Skip sugar-high oatmeals
This may be the most important part. Whichever oat type you choose always opt for plain and unsweetened oats. Because many ready-to-eat packaged versions have tons of added sugar in them.
So, they become a really unhealthy breakfast option. Have in mind that too much sugar can lead to various health conditions, such as heart diseases, diabetes, and obesity. Because of this it is best to make your own oatmeal with unsweetened oats.
Therefore, you can experiment with some fresh berries and healthy fats. Also, sugar-free coconut and chopped walnuts can be a great option.
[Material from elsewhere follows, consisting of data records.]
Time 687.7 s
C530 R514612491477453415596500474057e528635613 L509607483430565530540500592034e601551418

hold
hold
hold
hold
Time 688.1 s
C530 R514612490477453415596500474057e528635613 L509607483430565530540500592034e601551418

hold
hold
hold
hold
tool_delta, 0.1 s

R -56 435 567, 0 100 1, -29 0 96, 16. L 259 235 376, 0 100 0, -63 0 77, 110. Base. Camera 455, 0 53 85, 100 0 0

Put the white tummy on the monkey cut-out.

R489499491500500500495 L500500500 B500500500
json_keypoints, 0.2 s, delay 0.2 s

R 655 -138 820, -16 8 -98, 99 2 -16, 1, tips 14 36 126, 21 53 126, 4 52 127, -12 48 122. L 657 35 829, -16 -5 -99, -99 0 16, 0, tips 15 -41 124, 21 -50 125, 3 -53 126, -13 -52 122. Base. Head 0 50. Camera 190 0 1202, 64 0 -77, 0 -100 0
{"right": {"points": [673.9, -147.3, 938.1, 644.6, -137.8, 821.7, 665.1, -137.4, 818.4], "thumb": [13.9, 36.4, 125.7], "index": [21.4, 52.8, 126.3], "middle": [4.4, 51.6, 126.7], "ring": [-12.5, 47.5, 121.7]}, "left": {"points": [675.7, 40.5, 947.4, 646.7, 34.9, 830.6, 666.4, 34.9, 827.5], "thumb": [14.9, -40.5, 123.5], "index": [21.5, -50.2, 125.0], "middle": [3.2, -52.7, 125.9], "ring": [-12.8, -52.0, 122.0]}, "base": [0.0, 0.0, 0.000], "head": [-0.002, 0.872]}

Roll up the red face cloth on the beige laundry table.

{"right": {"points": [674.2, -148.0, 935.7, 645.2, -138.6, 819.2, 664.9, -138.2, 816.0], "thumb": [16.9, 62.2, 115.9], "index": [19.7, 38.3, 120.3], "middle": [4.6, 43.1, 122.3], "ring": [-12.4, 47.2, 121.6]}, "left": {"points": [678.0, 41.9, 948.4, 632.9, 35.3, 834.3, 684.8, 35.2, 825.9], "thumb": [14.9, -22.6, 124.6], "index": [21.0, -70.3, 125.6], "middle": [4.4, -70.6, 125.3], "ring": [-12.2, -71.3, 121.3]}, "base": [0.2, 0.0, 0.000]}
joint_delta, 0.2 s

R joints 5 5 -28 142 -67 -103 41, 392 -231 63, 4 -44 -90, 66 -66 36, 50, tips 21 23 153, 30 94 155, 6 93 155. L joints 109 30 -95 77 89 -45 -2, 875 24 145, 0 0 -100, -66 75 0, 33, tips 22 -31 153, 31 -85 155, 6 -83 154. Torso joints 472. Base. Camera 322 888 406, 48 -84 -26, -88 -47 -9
How to easily add oats to daily meals
Although oats are considered breakfast food, that doesn’t mean you shouldn’t incorporate them into other meals. Because they are very easy to combine with other food. So, check out some oat food combinations and try adding them to your diet even today.
- Add some raw oats to your breakfast smoothie.
- Combine them with some Greek or even oat yogurt.
- Use them in place of breadcrumbs to coat some chicken or for zucchini fries.
- Add oats to your favorite pancakes.
- Try combining oats with some grilled veggies, chicken, or add them to your favorite tahini recipe.
- Add oats to cream soups. They’ll be creamier but with less fat.
- Stuff some peppers, tomatoes, or zucchinis with an oat mix and bake in the oven for an amazing snack.
Steel-cut oat vs Rolled: The bottom line
Oats are really healthy grains. Unfortunately, people often eat them just for breakfast. So, if you want to add some diversity to your daily meals, try adding oats. Although steel-cut oats are a bit different from rolled ones, they have very similar nutrition compounds.
But, whichever oats you choose, opt for some unsweetened versions. And remember, you can use oats for any lunch or dinner recipe to surprise your taste buds.